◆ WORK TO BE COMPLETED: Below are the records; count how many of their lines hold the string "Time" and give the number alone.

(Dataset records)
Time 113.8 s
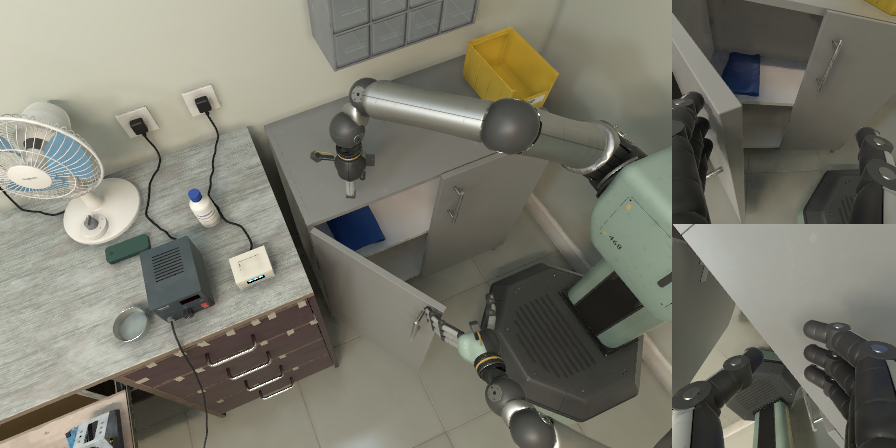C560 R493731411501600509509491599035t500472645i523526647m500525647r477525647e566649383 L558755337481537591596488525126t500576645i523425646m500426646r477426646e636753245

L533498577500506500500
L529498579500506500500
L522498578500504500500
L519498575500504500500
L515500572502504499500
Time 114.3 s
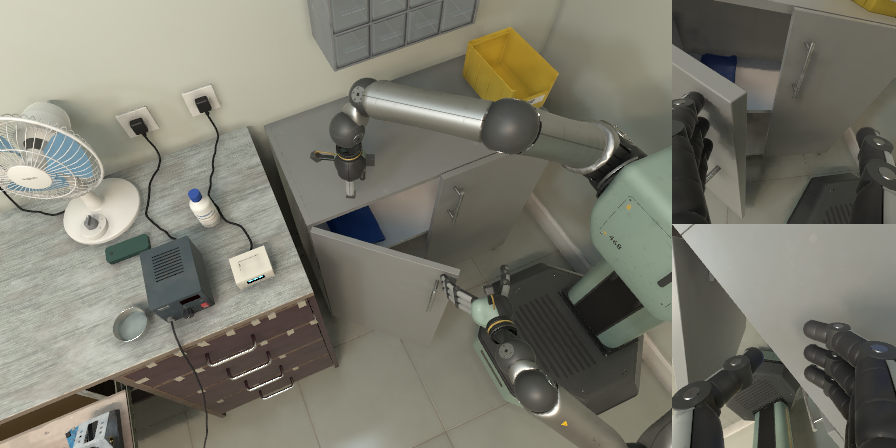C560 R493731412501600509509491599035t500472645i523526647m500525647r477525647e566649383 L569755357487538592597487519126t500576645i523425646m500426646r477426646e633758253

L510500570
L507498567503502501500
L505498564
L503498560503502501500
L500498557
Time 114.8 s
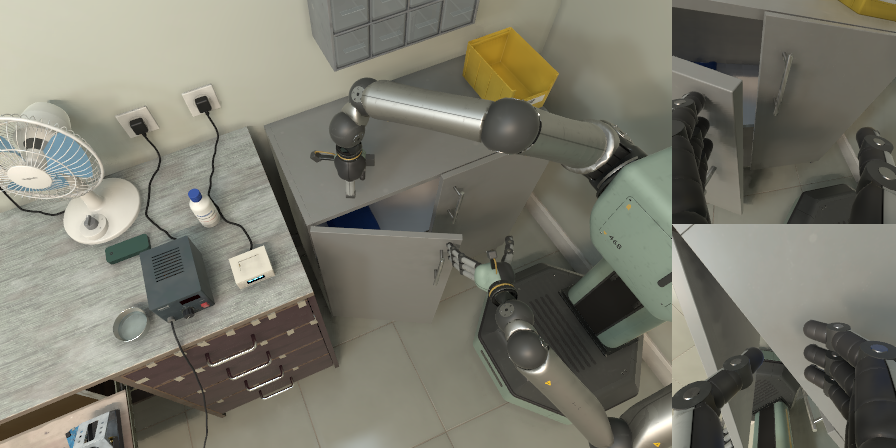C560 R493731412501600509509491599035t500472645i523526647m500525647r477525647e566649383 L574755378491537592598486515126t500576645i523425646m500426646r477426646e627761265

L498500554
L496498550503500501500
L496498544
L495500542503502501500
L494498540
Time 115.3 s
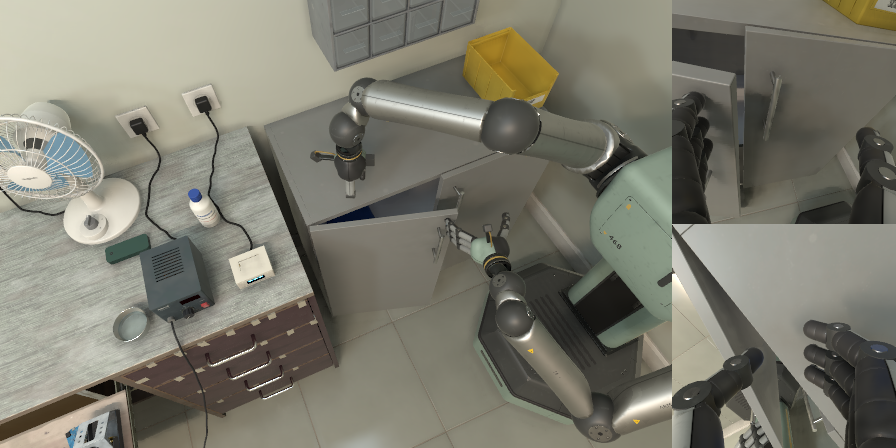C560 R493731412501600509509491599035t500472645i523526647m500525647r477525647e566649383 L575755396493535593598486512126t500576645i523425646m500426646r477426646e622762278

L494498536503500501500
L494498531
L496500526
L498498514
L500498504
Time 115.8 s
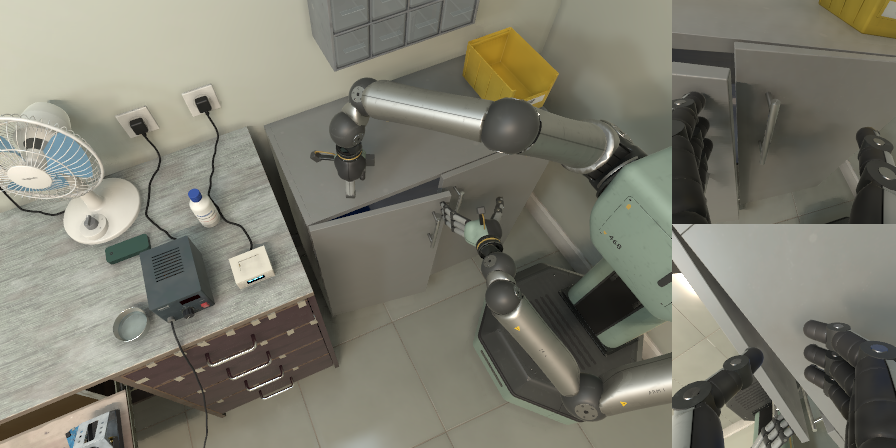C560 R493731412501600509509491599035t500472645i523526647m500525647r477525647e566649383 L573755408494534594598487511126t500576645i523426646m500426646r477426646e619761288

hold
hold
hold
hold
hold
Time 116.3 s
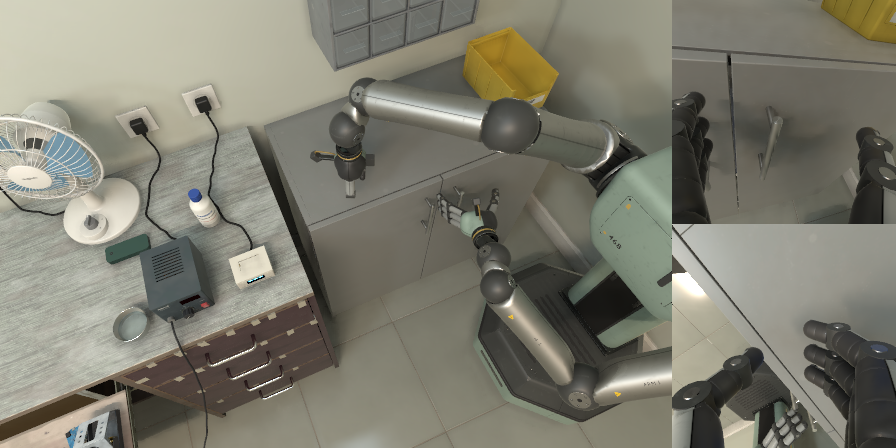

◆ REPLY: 6